Alas, that isn't my blog.  But I'm going to talk about Meatloaf anyway.  Because I love him!

Meatloaf was living in a rabbit hutch on a chicken farm in Kentucky when a young girl saw him.  She had just seen an animal advocate who had come to her school to teach the kids about how to take care of and value animals.  When she saw Meatloafs situation she knew it was wrong.  She called the rescue group the woman who came to her school was associated with, and they sent someone out. The woman had to call the police twice to get them to come out and allow her to remove Meatloaf from the property.

Meatloaf had open sores all over his body.  He had bad eye infections, an upper respiratory infection, and was infested with fleas and mites.  The people who "owned" him, had no reason for why he was in the rabbit hutch and exposed to the elements.  They came up with various stories about how he got in the shape he was in.  He was hit by a car.  He was attacked by a dog.  But most likely - he was simply neglected and abused.  His sores were from his own scratching and infections were from neglect.

By the time Meatloaf was transported to the Chicago area where he came into my home, most of his fleas were gone, but he still had open sores and a horrible case of ear mites.  His upper respiratory infection was not completely gone and I was still putting meds into his eyes.  He needed a lot of TLC. I was scared when I first saw him, I'm not a nurse and had never taken care of a cat with bloody sores and being so ill.  What if he didn't want me to touch his wounds?  What if he was too much for me?

There were drops for his ears, ointment for his eyes, sterile cotton and neosporin for his sores.  The vet gave him an antibiotic shot and an anti-inflammatory.  And there were still fleas and mites that the
vet treated him for as well.  That first day when I brought him home from the vet and had him quarantined in my office, he came up to my chair, stood up and put his front paws on my legs and looked up into my eyes and into my heart.

It's taken months for Meatloaf to heal.  His eyes are better, his cough is gone, there are no more fleas or mites or open sores.  I am still cleaning his ears every 2 to 3 days, but everything else is fine. And it's time for him to find his forever home.  If I were going to have a foster failure it would be this boy.  He's sweet and laid back, he loves nothing more than to lay down on my lap and have me pet him to sleep after dinner.  But if I keep him - I will not be able to foster other cats and I really want to do that.  Fostering means being a place for animals that need someone to care for them until a forever home can be found for them.  I want to be able to do that for other cats too.

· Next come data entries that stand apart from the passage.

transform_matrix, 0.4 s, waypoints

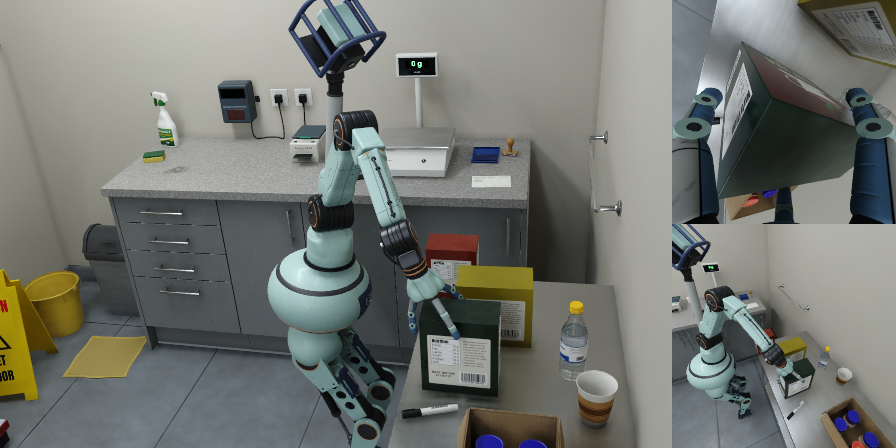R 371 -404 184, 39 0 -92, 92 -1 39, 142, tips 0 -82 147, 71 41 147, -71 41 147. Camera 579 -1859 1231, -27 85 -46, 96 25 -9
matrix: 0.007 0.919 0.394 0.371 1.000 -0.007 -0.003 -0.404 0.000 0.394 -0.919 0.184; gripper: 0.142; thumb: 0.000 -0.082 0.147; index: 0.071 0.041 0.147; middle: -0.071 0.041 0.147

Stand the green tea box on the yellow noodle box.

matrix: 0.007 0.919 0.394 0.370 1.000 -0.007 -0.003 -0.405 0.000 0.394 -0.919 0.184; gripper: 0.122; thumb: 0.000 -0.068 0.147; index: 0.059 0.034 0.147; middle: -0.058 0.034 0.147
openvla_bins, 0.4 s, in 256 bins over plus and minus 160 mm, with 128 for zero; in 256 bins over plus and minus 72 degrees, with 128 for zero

There was a woman who wanted to meet him and I was hopeful.  She sat with him, petted him, had him on her lap for the better part of an hour.  But she was worried about his cataract - did that mean he might get one in the other eye?  How were his teeth?  She pried his mouth open to look. Obviously she was not looking for a cat (estimated to be about 8 years old) who had come from a rescue situation.

Too bad, it is her loss.  But Meatloaf is still looking for a home.  He isn't going to go to just anyone. A special boy like him - deserves a special home.